In 1895, the Belgian state bought a painting for the Musée
des Beaux-Arts in Brussels, the first to be acquired by a museum. In 1898, he
had a show of his drawings and etchings in Paris, his first outside of Belgium.
In 1899, the Albertina in Vienna bought some 100 etchings, and two years later
the City of Ostend bought a complete set of his etchings. Then he began to be
showered with official honors. In 1903, just 10 years after his failed studio
sale, Ensor was made a Chevalier in
the Ordre de Léopold by royal decree,
and many similar honors followed, culminating in 1929 when King Albert made
Ensor a hereditary baron.
It was precisely the kind of social comedy that the younger
Ensor would have found a rich subject for his merciless satire. Yet all these
honors proved to be fatal to Ensor's artistic vocation. By 1900, at the age of
40, he was effectively finished as a serious artist. Recognition had robbed him
of the anger that had always been an essential inspiration for his greatest
work. The society he loathed had avenged itself by rendering him artistically impotent.
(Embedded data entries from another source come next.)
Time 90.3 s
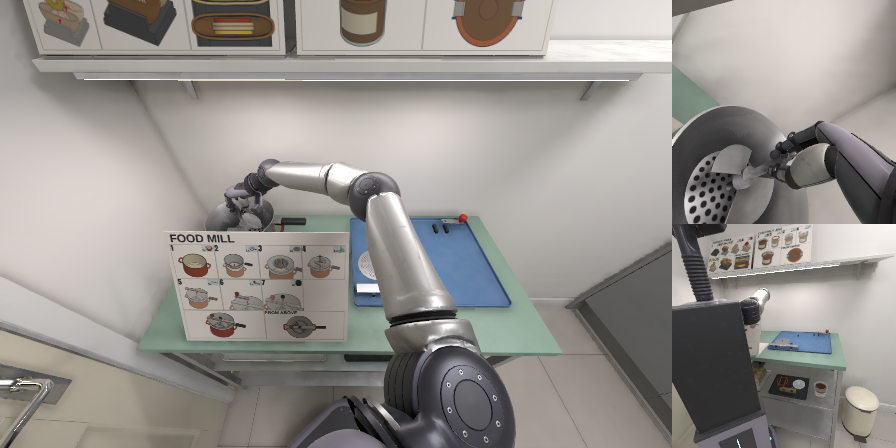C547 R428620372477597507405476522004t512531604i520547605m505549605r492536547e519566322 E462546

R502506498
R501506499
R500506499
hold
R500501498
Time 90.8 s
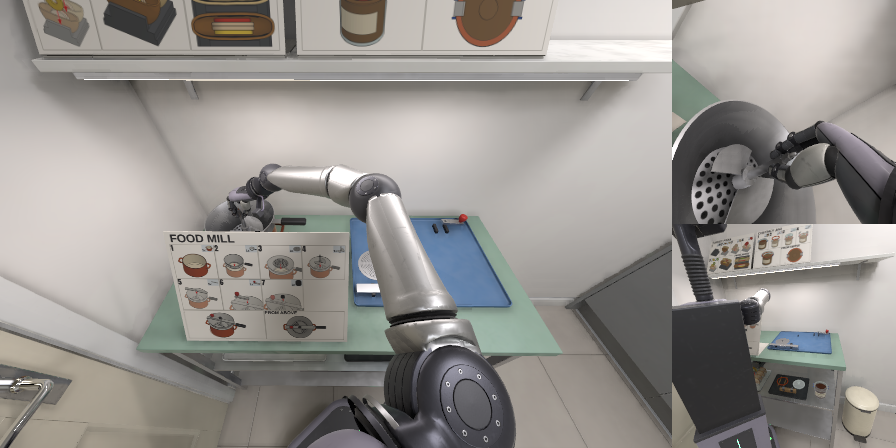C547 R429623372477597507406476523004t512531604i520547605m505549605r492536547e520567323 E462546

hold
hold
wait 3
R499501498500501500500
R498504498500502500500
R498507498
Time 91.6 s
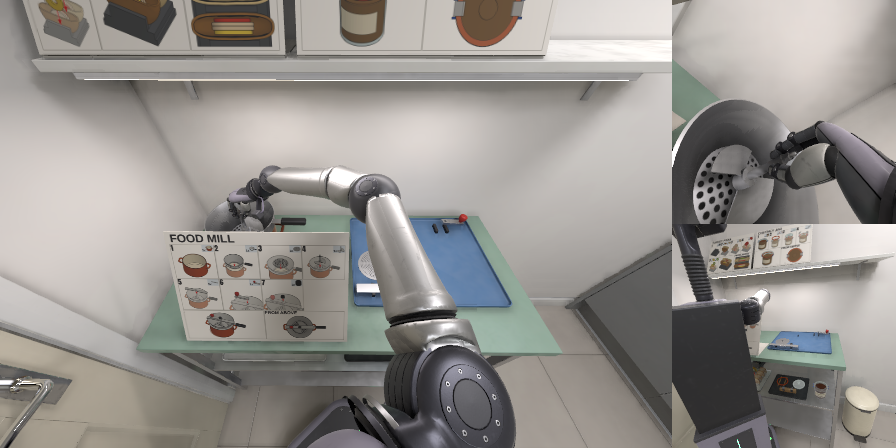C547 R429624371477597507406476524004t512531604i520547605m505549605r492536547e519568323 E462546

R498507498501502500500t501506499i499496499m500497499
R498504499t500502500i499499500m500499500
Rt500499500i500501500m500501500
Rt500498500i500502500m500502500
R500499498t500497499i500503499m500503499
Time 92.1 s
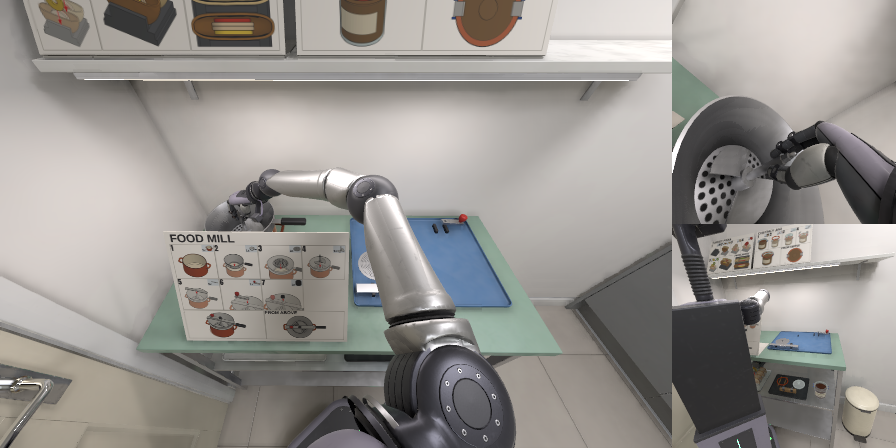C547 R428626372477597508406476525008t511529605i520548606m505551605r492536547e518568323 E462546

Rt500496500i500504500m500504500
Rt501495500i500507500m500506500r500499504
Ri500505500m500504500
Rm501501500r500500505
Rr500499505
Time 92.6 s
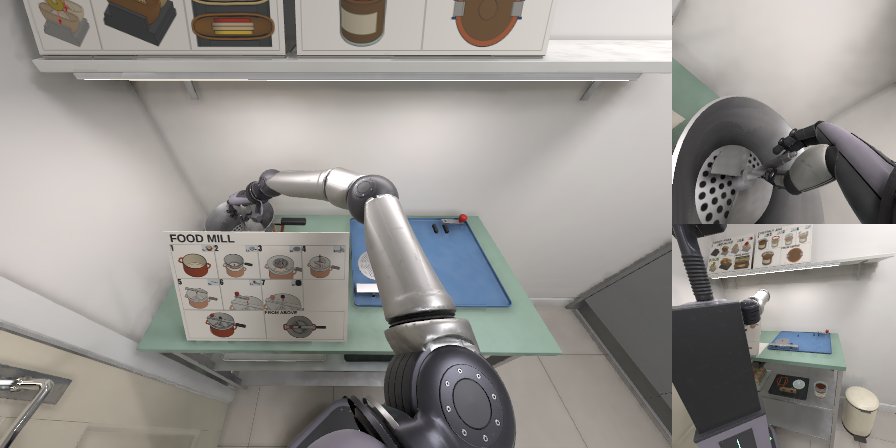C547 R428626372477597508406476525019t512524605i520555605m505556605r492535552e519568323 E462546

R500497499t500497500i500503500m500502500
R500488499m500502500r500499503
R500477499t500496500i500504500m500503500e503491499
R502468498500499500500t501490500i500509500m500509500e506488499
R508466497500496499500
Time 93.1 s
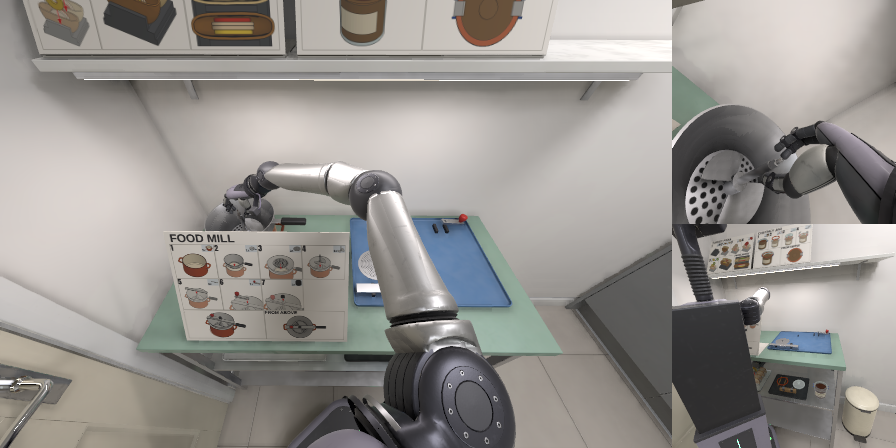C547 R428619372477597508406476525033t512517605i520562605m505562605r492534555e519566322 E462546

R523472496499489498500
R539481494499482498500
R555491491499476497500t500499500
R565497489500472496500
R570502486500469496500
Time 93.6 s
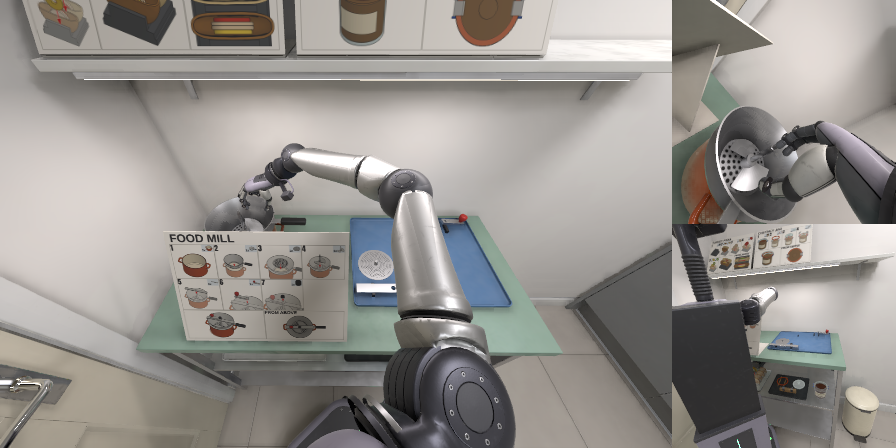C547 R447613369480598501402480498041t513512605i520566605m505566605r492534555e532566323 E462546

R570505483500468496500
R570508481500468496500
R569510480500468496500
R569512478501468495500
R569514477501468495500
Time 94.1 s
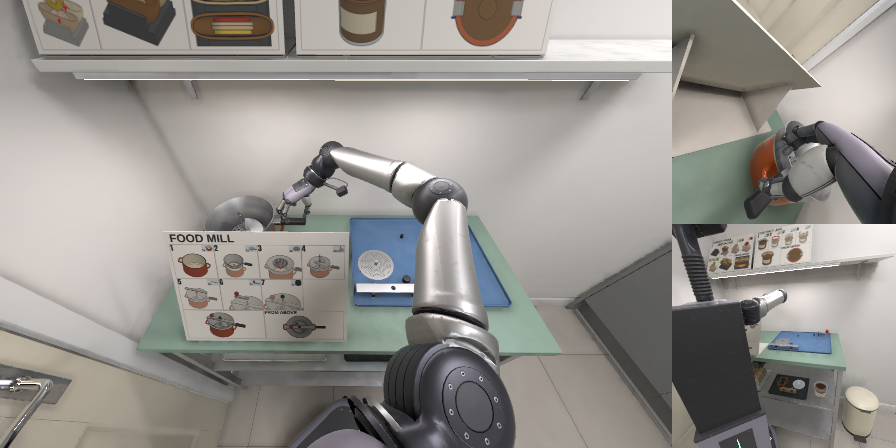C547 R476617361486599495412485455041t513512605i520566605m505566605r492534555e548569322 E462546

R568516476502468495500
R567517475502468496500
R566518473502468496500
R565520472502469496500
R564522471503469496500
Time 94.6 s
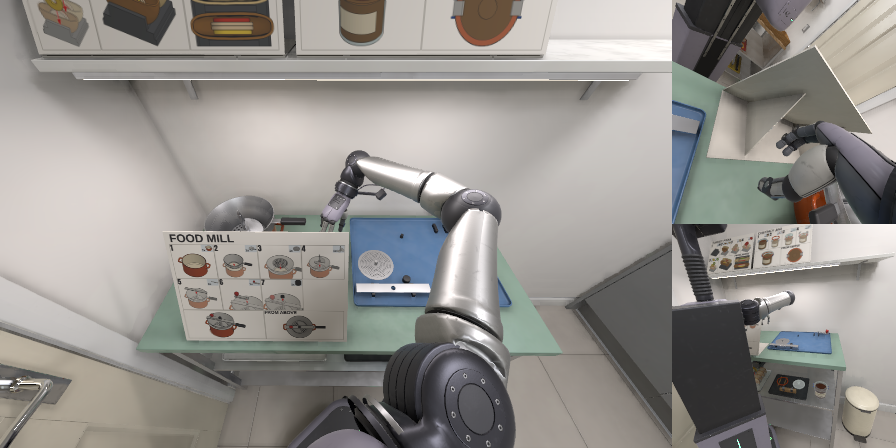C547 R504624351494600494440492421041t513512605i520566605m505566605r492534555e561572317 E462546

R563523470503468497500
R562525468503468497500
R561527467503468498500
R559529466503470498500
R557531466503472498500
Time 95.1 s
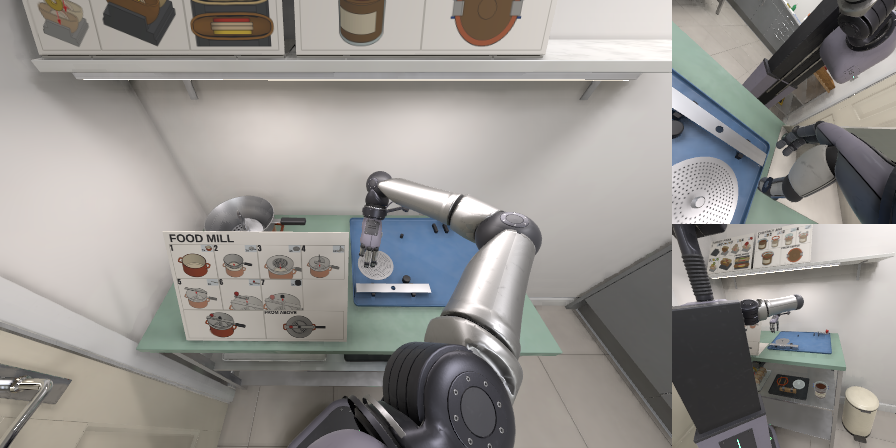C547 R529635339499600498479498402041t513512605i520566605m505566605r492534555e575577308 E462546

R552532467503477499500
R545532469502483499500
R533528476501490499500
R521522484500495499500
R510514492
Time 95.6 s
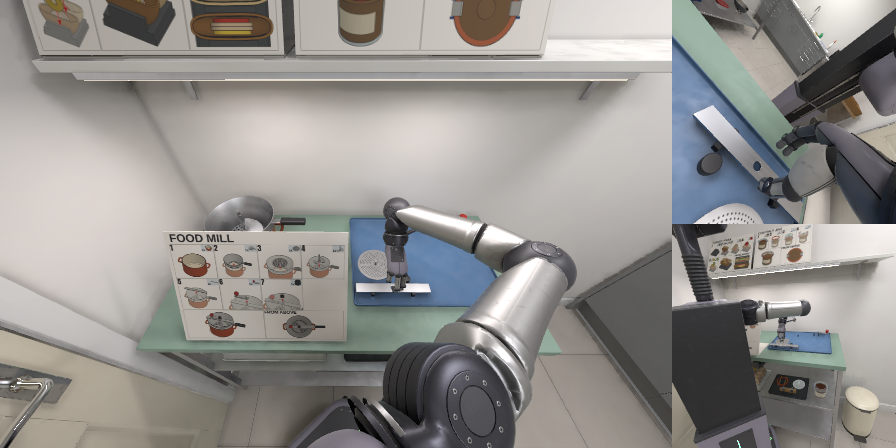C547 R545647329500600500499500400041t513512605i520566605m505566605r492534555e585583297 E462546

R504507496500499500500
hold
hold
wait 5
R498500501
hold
He lived on for another 49 years, basking in the recognition and honors that
had long been denied him, but nothing that he produced in the 20th century has
been deemed worthy of inclusion in the current exhibition.
Between Street and
Mirror: The Drawings of James Ensor , jointly organized by Robert Hoozee,
director of the Musée des Beaux-Arts in Ghent, and Catherine de Zegher,
director of the Drawing Center, is the first museum show to be devoted to the
artist's work in New York since the Museum of Modern Art's 1951 retrospective.
It will therefore be a first encounter with Ensor's work for most of the people
who get to see it, and not one they will soon forget. It remains on view, at
the Drawing Center, 35 Wooster Street, through July 21, and is accompanied by
an excellent and beautifully printed catalog.